= Stanley So =

Stanley So (蘇凌峰 (苏凌峰, Sū Língfēng, sou^{1} ling^{4}fung^{1}) 1945－) is a Cantonese-speaking television journalist in Canada. He began his broadcasting career in Hong Kong before moving to Toronto, and served in various capacities at Omni Television until his retirement in 2012.

After graduating from the Sir Robert Black College of Education, Stanley So joined Hong Kong's Commercial Television in 1975 as a news reporter and anchor. He joined TVB News in 1978 following the demise of Commercial Television, and regularly presented the station's flagship News at 6:30. Stanley was rated as one of the top three most trusted and popular news anchor in the 80s and 90s, even 5 years after his departure from TVB news.

So left TVB in 1990 and moved to Toronto. He served as the news director for Fairchild TV's Toronto division for a few years, before joining CFMT-TV (now Omni) in 1998 as the anchor and senior editor of the station's Cantonese newscast, as well as the station's public affairs officer. He has also presented a number of documentary segments at Omni.2, and hosted the Cantonese version of CBC's Canada: A People's History.
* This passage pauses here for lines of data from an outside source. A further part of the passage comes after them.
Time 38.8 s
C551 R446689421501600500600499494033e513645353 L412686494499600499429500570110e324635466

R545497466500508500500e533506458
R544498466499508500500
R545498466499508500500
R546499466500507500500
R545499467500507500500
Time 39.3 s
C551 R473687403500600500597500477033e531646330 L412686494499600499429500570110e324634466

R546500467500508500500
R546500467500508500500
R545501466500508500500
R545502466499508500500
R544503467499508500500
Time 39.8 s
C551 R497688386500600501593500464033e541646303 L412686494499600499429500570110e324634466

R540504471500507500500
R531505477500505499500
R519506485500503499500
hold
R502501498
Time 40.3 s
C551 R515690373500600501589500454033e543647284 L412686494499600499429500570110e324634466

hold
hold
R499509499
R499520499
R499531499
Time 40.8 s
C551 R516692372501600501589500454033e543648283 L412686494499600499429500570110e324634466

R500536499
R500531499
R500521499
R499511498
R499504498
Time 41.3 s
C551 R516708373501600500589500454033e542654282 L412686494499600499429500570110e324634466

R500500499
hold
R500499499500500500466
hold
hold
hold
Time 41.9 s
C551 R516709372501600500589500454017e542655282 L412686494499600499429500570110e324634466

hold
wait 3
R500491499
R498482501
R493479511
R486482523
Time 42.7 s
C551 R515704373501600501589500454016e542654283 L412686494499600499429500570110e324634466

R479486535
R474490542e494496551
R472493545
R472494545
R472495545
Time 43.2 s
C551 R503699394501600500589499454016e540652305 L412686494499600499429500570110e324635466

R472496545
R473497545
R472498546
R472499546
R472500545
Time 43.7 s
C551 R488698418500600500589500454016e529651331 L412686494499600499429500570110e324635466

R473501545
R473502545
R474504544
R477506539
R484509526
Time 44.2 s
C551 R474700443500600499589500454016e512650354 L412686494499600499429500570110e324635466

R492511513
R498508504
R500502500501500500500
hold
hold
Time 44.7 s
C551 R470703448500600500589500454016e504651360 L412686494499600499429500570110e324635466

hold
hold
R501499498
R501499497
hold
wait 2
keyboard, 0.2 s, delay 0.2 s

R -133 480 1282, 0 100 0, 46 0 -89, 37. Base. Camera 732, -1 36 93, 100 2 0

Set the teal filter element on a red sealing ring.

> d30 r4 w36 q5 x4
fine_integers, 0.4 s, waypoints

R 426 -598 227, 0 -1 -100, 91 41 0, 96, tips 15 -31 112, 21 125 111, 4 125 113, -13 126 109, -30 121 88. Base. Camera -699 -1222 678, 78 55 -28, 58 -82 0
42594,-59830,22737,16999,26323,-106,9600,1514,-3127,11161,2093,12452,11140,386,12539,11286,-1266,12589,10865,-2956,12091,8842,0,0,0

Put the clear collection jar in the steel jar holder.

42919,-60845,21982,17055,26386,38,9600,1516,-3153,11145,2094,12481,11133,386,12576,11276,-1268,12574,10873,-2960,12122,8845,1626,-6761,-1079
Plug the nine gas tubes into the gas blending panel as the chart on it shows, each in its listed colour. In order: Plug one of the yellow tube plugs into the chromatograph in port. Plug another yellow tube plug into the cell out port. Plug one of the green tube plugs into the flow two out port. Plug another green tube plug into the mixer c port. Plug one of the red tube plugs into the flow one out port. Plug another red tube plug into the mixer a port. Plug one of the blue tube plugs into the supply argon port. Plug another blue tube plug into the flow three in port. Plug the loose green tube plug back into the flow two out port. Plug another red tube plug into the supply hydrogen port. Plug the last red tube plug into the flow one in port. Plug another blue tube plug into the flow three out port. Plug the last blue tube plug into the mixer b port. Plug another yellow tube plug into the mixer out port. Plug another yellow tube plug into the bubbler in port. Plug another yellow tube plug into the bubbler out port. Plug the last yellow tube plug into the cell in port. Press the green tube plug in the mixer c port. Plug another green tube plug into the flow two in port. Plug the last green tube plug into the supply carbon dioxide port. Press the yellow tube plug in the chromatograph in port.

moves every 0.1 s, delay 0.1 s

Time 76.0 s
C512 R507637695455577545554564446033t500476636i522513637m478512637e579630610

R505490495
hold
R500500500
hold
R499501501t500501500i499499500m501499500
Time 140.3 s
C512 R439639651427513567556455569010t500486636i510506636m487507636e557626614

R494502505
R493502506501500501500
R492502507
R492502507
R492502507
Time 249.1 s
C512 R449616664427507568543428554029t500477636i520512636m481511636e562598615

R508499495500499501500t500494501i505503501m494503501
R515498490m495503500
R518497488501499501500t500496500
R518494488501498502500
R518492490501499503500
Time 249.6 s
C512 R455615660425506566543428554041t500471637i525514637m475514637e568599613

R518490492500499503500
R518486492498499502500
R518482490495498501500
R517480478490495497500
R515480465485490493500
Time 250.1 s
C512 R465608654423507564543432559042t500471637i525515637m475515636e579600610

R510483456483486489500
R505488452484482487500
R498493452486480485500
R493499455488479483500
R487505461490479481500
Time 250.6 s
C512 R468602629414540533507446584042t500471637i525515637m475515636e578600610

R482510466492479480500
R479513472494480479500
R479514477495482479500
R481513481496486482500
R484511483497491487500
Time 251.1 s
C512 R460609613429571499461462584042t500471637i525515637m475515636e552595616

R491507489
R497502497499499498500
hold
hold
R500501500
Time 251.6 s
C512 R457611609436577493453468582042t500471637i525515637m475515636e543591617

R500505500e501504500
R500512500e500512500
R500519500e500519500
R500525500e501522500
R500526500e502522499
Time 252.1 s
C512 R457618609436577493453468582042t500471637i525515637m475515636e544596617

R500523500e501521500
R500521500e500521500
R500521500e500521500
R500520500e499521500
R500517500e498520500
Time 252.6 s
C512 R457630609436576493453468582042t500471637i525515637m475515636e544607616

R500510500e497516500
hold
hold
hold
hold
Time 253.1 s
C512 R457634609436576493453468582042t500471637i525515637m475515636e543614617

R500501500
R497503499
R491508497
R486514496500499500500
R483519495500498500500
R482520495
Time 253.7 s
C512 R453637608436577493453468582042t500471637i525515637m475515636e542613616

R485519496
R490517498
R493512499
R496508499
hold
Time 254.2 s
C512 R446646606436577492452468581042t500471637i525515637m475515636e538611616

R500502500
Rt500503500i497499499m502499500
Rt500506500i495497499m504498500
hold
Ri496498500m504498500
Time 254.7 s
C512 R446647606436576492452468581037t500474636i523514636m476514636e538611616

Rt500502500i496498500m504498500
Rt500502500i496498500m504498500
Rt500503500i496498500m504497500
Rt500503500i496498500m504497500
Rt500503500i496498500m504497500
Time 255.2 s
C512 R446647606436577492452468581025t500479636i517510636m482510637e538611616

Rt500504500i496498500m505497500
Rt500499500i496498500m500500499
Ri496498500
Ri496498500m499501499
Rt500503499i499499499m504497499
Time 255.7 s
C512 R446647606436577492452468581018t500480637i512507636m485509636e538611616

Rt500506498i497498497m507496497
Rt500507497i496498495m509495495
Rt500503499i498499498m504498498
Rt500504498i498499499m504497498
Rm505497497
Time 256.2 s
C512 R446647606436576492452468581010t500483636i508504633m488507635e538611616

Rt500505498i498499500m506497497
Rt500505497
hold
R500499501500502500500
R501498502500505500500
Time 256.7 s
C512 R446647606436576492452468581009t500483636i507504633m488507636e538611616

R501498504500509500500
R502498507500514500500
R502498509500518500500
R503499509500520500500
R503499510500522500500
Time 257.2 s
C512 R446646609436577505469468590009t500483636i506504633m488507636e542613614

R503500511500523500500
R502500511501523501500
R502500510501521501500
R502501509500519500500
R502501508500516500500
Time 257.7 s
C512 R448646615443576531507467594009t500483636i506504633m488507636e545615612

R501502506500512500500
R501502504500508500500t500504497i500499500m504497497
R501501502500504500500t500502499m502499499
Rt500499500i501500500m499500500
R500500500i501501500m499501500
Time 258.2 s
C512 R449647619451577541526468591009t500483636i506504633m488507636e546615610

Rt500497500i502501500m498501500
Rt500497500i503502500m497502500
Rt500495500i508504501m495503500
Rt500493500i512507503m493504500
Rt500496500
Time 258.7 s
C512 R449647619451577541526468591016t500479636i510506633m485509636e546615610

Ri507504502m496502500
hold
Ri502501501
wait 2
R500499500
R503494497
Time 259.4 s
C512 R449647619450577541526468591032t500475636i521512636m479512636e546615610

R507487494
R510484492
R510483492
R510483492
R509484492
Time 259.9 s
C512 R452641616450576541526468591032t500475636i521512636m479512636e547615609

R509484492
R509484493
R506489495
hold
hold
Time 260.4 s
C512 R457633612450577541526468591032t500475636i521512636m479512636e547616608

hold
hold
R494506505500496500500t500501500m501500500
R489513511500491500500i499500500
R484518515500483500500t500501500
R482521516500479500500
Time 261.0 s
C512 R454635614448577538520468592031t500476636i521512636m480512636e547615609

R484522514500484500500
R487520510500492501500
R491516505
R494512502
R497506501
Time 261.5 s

Concurrent with Omni's introduction of national newscasts, he became the chief anchor of Omni News: Cantonese National Edition in 2011, and served in that position until his final newscast on July 26, 2012.

He is involved in volunteer works in the community and is the vice-chair of the board of directors of "Across U-hub", a youth organization serving the Chinese community as well as the other ethnic groups. He is married to Helen Lau with two daughters.